@amakinto/aegis-rbac
v1.4.2
Published
Config-driven RBAC engine built on [CASL](https://casl.js.org/). Define roles and permissions once, use everywhere.
Readme
aegis
Config-driven RBAC engine built on CASL. Define roles and permissions once, use everywhere.
Why
Every SaaS project needs authorization, and every team ends up building it differently — scattered if (role === "admin") checks, provider-specific RBAC tied to Clerk/WorkOS/Better Auth, or hand-rolled middleware that's hard to test.
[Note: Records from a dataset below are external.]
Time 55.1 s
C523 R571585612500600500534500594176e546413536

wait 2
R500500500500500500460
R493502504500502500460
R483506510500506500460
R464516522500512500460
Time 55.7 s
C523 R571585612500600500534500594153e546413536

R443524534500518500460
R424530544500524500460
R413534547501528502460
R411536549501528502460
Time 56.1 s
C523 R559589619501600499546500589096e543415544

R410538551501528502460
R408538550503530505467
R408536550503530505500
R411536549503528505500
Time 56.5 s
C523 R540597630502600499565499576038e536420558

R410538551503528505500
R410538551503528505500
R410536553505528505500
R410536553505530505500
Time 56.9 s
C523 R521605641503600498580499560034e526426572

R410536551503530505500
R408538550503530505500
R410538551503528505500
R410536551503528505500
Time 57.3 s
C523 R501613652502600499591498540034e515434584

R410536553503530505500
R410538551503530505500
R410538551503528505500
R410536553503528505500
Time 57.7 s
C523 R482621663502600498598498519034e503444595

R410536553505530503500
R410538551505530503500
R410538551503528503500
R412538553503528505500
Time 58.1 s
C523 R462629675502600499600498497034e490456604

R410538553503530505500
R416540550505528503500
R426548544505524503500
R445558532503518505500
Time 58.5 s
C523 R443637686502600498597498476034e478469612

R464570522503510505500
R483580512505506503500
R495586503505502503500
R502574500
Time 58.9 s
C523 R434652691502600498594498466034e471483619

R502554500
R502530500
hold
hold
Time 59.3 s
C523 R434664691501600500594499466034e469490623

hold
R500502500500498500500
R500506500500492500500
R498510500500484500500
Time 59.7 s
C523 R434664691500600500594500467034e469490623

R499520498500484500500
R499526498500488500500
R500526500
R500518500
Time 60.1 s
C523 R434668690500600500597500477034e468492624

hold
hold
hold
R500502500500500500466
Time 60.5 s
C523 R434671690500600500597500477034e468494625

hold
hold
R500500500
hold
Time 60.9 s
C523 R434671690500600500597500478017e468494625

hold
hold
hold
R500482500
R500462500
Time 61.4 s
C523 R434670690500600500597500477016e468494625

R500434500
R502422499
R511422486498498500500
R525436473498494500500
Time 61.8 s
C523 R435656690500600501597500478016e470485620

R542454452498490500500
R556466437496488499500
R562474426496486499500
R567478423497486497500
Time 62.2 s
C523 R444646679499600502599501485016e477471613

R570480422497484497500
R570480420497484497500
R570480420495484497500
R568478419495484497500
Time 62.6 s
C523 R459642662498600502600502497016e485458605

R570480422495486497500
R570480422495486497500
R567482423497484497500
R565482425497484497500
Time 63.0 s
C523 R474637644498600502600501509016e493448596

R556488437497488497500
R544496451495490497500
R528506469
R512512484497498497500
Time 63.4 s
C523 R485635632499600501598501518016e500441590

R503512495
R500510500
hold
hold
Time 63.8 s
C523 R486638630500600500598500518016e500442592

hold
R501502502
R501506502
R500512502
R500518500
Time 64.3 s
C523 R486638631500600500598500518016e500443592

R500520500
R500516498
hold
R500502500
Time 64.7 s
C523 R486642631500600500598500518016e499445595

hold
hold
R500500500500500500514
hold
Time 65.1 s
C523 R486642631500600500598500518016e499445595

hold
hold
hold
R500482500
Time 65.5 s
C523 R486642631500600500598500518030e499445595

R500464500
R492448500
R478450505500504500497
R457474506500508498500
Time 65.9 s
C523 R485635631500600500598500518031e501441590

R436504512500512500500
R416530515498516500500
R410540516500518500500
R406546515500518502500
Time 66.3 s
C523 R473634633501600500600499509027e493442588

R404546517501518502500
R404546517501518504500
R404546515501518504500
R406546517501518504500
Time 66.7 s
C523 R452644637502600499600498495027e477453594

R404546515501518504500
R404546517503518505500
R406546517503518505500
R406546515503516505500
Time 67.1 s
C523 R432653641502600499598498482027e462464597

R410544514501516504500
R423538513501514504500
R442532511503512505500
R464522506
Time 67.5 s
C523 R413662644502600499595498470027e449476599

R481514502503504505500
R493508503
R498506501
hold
This package solves that by separating the engine (how permissions are checked) from the config (what roles and permissions exist). The engine is shared across all projects. Each project only provides a config file defining its roles.
What it replaces:
- Per-project role-checking middleware
- Auth-provider-specific RBAC (Clerk roles, WorkOS roles, etc.)
- Ad-hoc permission logic scattered across route handlers
What it does not replace:
- Your auth provider (this is not authentication — it's authorization)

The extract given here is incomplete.